Zentrales Thema seiner Rede war der demografische Wandel, der auch Schwerpunkt des Regierungshandelns in diesem Jahr ist. Drei Entwicklungen seien dabei bestimmend: In Nordrhein-Westfalen werden in Zukunft weniger Menschen leben, diese werden älter und haben häufiger einen Migrationshintergrund. Weil die Menschen länger leben werden, „müssen wir schon heute verhindern, dass ein großer Teil der Bevölkerung in Zukunft in Altersarmut gerät“. Hier gehe es gerade auch um die Jungen. Sie müssten nicht nur die Chancen haben, genug für das Alter zurückzulegen, sondern auch das Gefühl haben, dass es gerecht zugehe.
Mit großem Applaus begrüßte das Plenum anschließend die CDU-Bundesvorsitzende Bundeskanzlerin Dr. Angela Merkel. Merkel bemerkte zu Beginn, dass sie Einladungen aus Nordrhein-Westfalen fast immer folge und ihr die Besuche auch immer mehr Spaß machen, denn „Nordrhein-Westfalen ist wieder auf dem Weg in die Spitze“! Die CDU Nordrhein-Westfalen sei auf die Zukunft gut vorbereitet, weil es ihr gelinge, den Wandel menschlich zu gestalten.

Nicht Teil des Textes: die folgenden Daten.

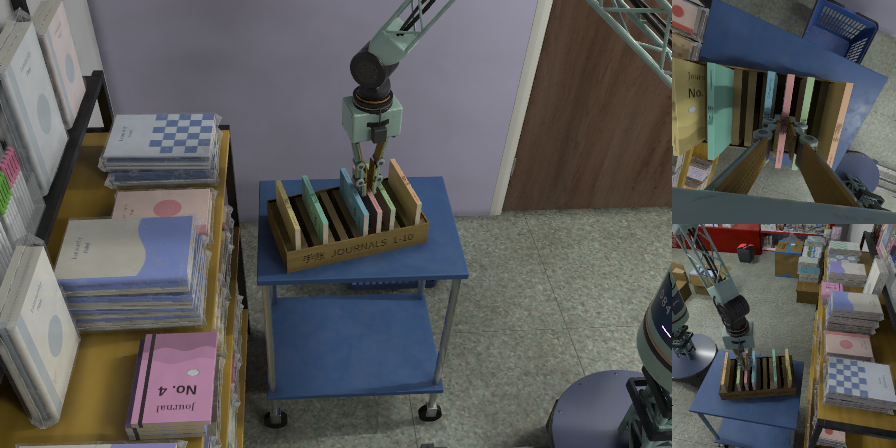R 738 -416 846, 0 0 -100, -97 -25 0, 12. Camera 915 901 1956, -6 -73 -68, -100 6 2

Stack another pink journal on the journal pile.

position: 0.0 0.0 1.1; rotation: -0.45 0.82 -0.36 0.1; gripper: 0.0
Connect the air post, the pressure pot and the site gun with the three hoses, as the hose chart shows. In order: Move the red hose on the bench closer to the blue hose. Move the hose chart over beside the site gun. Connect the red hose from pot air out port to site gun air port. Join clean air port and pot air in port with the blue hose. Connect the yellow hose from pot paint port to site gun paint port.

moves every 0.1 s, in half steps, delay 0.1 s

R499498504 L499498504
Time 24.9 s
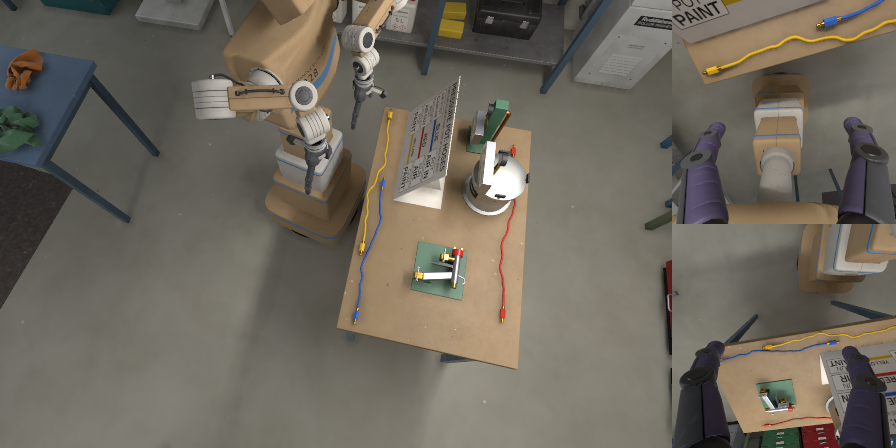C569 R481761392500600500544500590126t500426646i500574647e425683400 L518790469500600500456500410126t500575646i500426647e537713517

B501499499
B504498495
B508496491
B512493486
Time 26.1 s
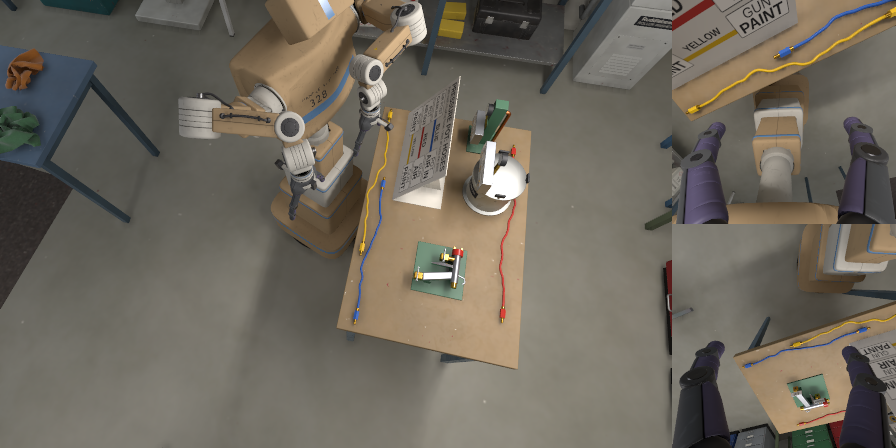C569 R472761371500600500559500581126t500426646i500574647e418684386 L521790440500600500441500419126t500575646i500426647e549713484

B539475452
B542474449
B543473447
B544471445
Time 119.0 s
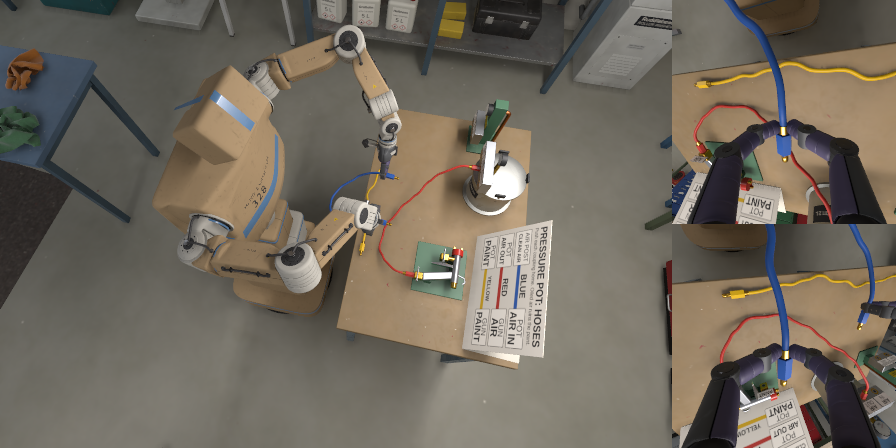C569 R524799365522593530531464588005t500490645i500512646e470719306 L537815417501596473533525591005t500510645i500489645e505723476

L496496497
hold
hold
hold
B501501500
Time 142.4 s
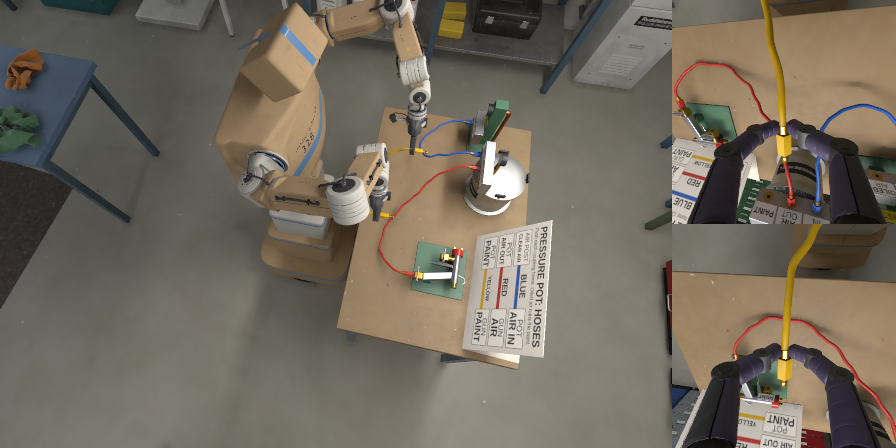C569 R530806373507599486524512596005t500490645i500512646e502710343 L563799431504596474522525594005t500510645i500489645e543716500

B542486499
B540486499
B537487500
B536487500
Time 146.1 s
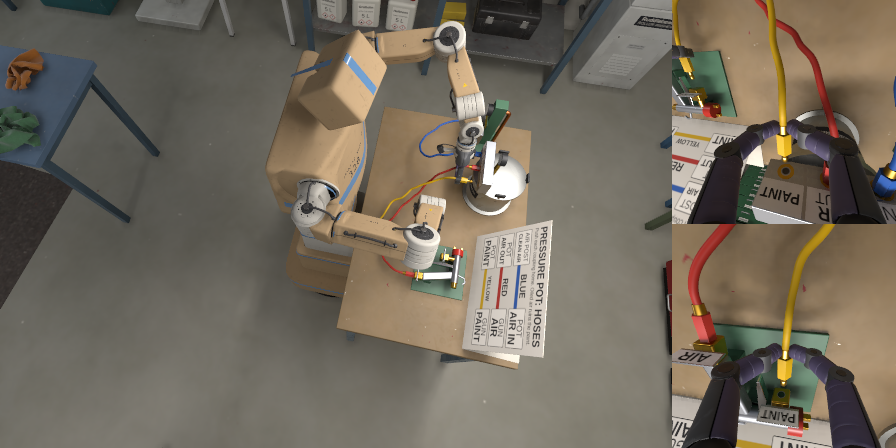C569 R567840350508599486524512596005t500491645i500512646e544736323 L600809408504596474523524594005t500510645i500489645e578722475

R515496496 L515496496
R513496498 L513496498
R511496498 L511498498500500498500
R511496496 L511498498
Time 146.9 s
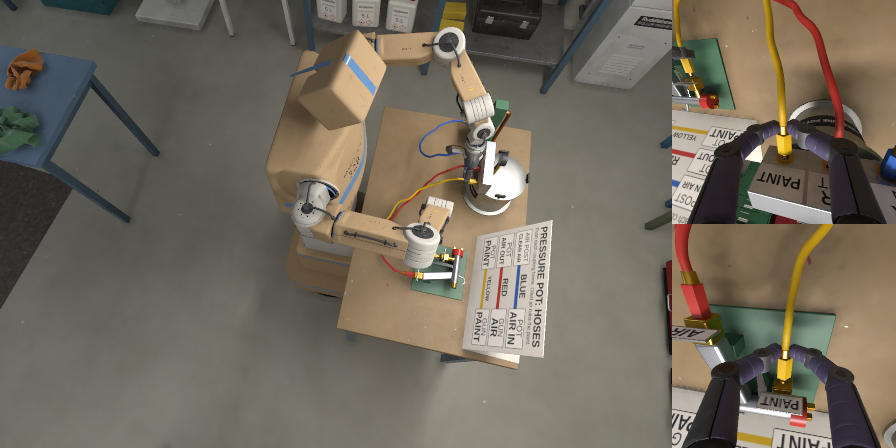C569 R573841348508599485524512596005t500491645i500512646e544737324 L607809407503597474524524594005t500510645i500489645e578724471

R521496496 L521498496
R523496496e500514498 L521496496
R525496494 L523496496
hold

Die Bundeskanzlerin betonte, dass Deutschland sich in einer spannenden Zeit, in einer Zeit großen Umbruchs, des Aufbruchs in eine wissensbasierte Gesellschaft befinde. Die Verknüpfung von Informationen zu neuem Wissen und dessen technischer Umsetzung sorge für ein Zusammenwachsen der Welt. Dieses Zusammenwachsen der Welt biete Chancen und Risiken für den Wirtschaftsstandort Nordrhein-Westfalen. Dabei setzt die Bundeskanzlerin auf die vier T’s: „Technologie, Talente, Toleranz und Tradition“.
Angela Merkel sieht Nordrhein-Westfalen in diesen vier Bereichen hervorragend aufgestellt. Das liege insbesondere daran, dass die Landesregierung in Nordrhein-Westfalen „mit Bedacht und klarem Plan“ an Zukunftsaufgaben unter anderem in den Bereichen Bildung, Wissenschaft und Forschung, Integration arbeite.
Merkel schloss: „Wir können die Dinge für die Zukunft richten, wir können die Menschen motivieren. Hierzu haben wir in Nordrhein-Westfalen die besten Voraussetzungen“.
Preisverleihung
NRW-Wirtschaftsministerin Christa Thoben verlieh die Förderpreise an die Schmitz-Werke aus Emsdettten sowie die Solitem GmbH aus Aachen. Beide Unternehmen zeichnen sich durch langfristiges Denken und innovative Technologien aus. Mit Hilfe von Unternehmen wie den Schmitz Werken und Solitem bleibe Nordrhein-Westfalen als Industriestandort zukunftsfähig, betonte die Ministerin.
Anschließend hielt Bundesminister a.D. Prof. Dr. Klaus Töpfer, ehemaliger Direktor des UN-Umweltprogramms, die Laudatio auf den Träger des Zukunfts- und Innovationspreises 2008, Frank H. Asbeck. Töpfer lobte Asbeck als einen Mann der Visionen, der sich nicht damit zufrieden gegeben habe, es bei Visionen zu belassen, sondern seine Visionen auch umgesetzt habe. Die SolarWorld AG in Bonn, deren Geschäftsführer Asbeck ist, sorge durch Innovationen für zukunftssichere Arbeitsplätze in Nordrhein-Westfalen.
Die SolarWorld AG ist ein internationaler Solarkonzern, der individuelle Photovoltaik- und Windenergie-Anlagen plant, baut und installiert. In nur wenigen Jahren ist die SolarWorld AG von einem solaren Handelshaus zum internationalen Solarkonzern gewachsen. Nach dem Startschuss im Jahr 1998 begann die Expansion: Mit rund 2.000 Mitarbeitern und Tochtergesellschaften in Deutschland, Schweden, Spanien, Asien, Afrika und den USA zählt die SolarWorld AG heute zu den größten Solarkonzernen weltweit.